SPOT-Contact-Single: Improving Single-Sequence-Based Prediction of Protein Contact Map using a Transformer Language Model.
The standalone version / CLI-tool of SPOT-Contact-Single available for public use for research purposes.
Accurate prediction of protein contact-map is essential for accurate protein structure and function prediction. As a result, many methods have been developed for protein contact map prediction. However, most methods rely on protein-sequence-evolutionary information, which may not exist for many proteins due to lack of naturally occurring homologous sequences. Moreover, generating evolutionary profiles is computationally intensive. Here, we developed a contact-map predictor utilizing the output of a pre-trained language model ESM-1B as an input along with a large training set and an ensemble of residual neural networks.
We showed that the proposed method makes a significant improvement over a single-sequence-based predictor SSCpred with 15% improvement in the F1-score for the independent CASP14-FM test set. It also outperforms evolutionary-profile-based methods TrRosetta and SPOT-Contact with 48.7% and 48.5% respective improvement in the F1-score on the proteins without homologs (Neff=1) in the independent SPOT-2018 set. The new method provides a much faster and reasonably accurate alternative to evolution-based methods, useful for large-scale prediction.
Hardware Requirments: SPOT-Contact-single predictor has been tested on standard ubuntu 18 computer with approximately 32 GB RAM to support the in-memory operations.
- Python3.7
- Anaconda
- CUDA 10.1 (Optional if using GPU)
- cuDNN (>= 7.4.1) (Optional if using GPU)
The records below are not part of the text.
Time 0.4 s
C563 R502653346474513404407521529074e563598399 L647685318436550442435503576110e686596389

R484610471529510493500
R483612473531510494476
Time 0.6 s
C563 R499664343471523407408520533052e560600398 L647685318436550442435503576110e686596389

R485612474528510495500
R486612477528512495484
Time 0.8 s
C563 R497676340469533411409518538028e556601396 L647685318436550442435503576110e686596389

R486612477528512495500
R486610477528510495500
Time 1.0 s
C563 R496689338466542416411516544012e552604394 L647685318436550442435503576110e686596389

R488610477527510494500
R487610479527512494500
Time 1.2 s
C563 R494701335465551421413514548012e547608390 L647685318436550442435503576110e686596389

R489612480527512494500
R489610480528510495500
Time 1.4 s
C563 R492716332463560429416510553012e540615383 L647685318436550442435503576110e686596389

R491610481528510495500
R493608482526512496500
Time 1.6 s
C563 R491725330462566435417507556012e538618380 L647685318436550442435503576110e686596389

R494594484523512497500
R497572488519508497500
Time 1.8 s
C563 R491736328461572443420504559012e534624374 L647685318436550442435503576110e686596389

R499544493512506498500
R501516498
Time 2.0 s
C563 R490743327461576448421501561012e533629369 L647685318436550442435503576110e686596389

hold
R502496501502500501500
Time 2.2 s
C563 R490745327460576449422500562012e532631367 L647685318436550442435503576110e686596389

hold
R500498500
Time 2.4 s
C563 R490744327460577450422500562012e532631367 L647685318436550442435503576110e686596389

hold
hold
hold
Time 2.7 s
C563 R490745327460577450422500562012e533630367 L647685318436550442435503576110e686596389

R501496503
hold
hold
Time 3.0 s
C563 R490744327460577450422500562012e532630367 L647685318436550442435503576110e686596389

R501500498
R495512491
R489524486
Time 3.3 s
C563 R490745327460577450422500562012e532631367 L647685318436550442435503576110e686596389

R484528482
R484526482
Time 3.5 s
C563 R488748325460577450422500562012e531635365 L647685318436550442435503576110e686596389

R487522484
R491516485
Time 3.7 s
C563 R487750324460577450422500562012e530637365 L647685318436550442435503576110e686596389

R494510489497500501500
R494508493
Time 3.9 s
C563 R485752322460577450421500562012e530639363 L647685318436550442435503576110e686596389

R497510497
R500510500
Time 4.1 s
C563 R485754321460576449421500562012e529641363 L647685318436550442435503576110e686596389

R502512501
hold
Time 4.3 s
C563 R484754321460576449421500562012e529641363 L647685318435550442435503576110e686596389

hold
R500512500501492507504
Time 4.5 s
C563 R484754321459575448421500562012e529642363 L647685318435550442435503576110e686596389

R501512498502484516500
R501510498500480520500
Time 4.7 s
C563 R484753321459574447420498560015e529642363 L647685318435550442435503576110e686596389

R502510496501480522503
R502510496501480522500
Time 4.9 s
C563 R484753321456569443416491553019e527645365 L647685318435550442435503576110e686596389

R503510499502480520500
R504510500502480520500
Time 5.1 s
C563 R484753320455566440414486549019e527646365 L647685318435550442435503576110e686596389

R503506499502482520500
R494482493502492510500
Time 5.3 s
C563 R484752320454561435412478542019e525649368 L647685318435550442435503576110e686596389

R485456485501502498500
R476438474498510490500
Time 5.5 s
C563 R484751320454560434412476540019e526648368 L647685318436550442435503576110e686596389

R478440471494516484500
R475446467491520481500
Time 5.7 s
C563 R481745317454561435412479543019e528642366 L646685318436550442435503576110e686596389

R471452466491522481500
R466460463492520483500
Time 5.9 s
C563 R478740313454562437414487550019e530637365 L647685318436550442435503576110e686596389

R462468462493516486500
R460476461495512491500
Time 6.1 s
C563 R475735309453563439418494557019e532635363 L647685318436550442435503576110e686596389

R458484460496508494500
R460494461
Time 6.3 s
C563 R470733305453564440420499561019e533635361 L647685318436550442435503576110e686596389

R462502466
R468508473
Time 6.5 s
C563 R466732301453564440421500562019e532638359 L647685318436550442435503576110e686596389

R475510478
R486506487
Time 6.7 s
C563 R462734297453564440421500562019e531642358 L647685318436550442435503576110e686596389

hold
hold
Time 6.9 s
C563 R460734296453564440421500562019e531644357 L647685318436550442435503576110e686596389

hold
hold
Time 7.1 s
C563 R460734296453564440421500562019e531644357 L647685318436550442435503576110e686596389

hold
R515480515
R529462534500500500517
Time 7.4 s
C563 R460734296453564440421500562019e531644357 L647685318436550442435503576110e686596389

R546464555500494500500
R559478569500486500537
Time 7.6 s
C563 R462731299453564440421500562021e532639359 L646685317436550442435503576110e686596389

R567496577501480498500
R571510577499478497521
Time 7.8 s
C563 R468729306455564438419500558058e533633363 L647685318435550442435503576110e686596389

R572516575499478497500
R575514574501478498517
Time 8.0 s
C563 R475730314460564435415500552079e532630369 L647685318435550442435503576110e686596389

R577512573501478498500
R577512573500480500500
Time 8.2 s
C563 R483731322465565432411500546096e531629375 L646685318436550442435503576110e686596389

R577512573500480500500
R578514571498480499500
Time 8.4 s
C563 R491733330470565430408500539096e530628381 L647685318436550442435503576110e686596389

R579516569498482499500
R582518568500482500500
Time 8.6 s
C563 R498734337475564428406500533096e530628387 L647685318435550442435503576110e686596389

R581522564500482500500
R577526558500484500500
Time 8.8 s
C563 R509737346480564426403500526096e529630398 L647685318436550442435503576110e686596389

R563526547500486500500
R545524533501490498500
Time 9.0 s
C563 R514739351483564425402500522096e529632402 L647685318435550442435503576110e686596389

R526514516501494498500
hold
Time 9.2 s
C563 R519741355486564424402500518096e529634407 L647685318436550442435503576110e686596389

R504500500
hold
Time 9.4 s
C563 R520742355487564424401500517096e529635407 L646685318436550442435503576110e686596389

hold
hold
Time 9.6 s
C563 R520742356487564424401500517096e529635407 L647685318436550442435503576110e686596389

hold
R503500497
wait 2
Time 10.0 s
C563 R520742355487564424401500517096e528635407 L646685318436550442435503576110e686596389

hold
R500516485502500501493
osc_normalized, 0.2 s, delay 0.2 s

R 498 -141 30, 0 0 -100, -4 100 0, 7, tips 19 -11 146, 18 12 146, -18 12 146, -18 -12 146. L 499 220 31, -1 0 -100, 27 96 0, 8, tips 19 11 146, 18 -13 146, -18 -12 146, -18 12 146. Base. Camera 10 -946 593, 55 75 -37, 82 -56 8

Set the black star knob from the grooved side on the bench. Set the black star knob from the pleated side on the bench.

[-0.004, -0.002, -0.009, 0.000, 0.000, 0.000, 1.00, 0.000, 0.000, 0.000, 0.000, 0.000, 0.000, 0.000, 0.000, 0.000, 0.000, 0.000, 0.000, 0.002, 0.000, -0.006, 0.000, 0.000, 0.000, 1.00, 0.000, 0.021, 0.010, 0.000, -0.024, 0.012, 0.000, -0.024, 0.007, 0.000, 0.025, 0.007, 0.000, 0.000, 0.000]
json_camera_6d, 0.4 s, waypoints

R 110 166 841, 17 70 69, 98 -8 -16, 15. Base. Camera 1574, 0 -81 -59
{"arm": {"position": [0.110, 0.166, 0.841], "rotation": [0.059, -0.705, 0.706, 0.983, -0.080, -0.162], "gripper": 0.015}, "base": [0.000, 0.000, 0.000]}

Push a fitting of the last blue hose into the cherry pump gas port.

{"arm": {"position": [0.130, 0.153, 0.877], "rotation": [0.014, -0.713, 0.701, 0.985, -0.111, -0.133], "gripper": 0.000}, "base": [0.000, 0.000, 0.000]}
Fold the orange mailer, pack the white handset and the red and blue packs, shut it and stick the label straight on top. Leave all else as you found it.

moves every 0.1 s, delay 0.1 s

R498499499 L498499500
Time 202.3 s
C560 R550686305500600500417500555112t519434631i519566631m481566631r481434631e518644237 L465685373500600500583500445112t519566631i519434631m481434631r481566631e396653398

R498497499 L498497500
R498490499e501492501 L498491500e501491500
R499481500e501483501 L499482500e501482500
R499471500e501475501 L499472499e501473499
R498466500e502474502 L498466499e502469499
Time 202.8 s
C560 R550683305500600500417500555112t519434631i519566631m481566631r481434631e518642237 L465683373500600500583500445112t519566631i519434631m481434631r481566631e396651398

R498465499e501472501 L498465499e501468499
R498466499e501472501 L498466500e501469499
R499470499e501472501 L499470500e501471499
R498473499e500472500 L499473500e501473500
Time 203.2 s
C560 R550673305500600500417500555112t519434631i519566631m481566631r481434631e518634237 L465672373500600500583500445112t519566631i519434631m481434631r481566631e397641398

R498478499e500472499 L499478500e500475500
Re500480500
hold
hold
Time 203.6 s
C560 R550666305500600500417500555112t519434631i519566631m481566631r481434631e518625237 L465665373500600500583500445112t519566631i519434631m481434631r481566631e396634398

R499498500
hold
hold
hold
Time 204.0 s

To install SPOT-Contact-Single and it's dependencies following commands can be used in terminal:
git clone https://github.com/jas-preet/SPOT-Contact-Single.git
cd SPOT-Contact-Single
To download the model check points from the dropbox use the following commands in the terminal:
wget https://apisz.sparks-lab.org:8443/downloads/Resource/Protein/2_Protein_local_structure_prediction/contact_jits.tar.xz
tar -xvf contact_jits.tar.xz
To install the dependencies and create a conda environment use the following commands
conda create -n spot_contact_sgl python=3.7
conda activate spot_contact_sgl
if GPU computer:
7. conda install pytorch==1.6.0 torchvision==0.7.0 cudatoolkit=10.1 -c pytorch
for CPU only
7. conda install pytorch==1.6.0 torchvision==0.7.0 cpuonly -c pytorch
-
pip install fair-esm
-
conda install pandas=1.1.1
-
conda install tqdm
SPOT-Contact-Single uses the output of SPOT-1D-Single. Please generate the prediction of SPOT-1D-Single from the Stand-alone version available at https://github.com/jas-preet/SPOT-1D-Single
.
Copy the prediction for the required proteins to data_files/out_spot_1d_sgl/
To run SPOT-Contact-Single use the following command
python -W ignore spot_contact_single.py --file_list file_lists/file_list_casp14.txt --save_path results/ --device cuda:0 --esm_device cuda:0
or
python -W ignore spot_contact_single.py --file_list file_lists/file_list_casp14.txt --save_path results/ --device cpu --esm_device cpu
MIT License
for more details on this work refer the manuscript
Copyright (c) 2011-2017 GitHub Inc.
Permission is hereby granted, free of charge, to any person obtaining a copy of this software and associated documentation files (the "Software"), to deal in the Software without restriction, including without limitation the rights to use, copy, modify, merge, publish, distribute, sublicense, and/or sell copies of the Software, and to permit persons to whom the Software is furnished to do so, subject to the following conditions:
The above copyright notice and this permission notice shall be included in all copies or substantial portions of the Software.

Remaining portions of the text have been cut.